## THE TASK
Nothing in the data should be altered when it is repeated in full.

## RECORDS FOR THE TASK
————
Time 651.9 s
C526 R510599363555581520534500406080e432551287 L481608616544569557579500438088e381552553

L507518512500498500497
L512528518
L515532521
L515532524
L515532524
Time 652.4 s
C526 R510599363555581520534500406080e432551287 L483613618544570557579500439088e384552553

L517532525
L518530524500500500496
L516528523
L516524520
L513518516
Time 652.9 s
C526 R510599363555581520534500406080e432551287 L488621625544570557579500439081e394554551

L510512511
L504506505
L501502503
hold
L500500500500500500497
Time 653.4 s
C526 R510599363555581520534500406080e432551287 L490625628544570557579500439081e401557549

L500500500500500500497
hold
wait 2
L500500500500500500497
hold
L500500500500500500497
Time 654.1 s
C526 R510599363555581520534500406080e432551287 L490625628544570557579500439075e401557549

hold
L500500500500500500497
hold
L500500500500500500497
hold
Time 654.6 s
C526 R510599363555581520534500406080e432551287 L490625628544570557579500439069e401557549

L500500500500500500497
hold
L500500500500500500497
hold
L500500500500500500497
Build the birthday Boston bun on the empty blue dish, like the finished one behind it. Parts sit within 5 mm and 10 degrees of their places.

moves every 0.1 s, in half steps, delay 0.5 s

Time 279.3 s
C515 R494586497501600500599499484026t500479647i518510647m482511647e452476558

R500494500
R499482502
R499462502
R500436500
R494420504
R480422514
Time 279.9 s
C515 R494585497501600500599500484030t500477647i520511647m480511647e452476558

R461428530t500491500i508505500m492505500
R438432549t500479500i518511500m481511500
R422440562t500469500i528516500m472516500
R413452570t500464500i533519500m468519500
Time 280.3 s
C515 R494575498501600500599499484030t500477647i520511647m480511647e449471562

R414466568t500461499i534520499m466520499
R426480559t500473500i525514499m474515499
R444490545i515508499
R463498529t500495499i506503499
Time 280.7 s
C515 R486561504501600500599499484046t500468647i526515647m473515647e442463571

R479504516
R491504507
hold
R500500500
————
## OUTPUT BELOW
Time 651.9 s
C526 R510599363555581520534500406080e432551287 L481608616544569557579500438088e381552553

L507518512500498500497
L512528518
L515532521
L515532524
L515532524
Time 652.4 s
C526 R510599363555581520534500406080e432551287 L483613618544570557579500439088e384552553

L517532525
L518530524500500500496
L516528523
L516524520
L513518516
Time 652.9 s
C526 R510599363555581520534500406080e432551287 L488621625544570557579500439081e394554551

L510512511
L504506505
L501502503
hold
L500500500500500500497
Time 653.4 s
C526 R510599363555581520534500406080e432551287 L490625628544570557579500439081e401557549

L500500500500500500497
hold
wait 2
L500500500500500500497
hold
L500500500500500500497
Time 654.1 s
C526 R510599363555581520534500406080e432551287 L490625628544570557579500439075e401557549

hold
L500500500500500500497
hold
L500500500500500500497
hold
Time 654.6 s
C526 R510599363555581520534500406080e432551287 L490625628544570557579500439069e401557549

L500500500500500500497
hold
L500500500500500500497
hold
L500500500500500500497
Build the birthday Boston bun on the empty blue dish, like the finished one behind it. Parts sit within 5 mm and 10 degrees of their places.

moves every 0.1 s, in half steps, delay 0.5 s

Time 279.3 s
C515 R494586497501600500599499484026t500479647i518510647m482511647e452476558

R500494500
R499482502
R499462502
R500436500
R494420504
R480422514
Time 279.9 s
C515 R494585497501600500599500484030t500477647i520511647m480511647e452476558

R461428530t500491500i508505500m492505500
R438432549t500479500i518511500m481511500
R422440562t500469500i528516500m472516500
R413452570t500464500i533519500m468519500
Time 280.3 s
C515 R494575498501600500599499484030t500477647i520511647m480511647e449471562

R414466568t500461499i534520499m466520499
R426480559t500473500i525514499m474515499
R444490545i515508499
R463498529t500495499i506503499
Time 280.7 s
C515 R486561504501600500599499484046t500468647i526515647m473515647e442463571

R479504516
R491504507
hold
R500500500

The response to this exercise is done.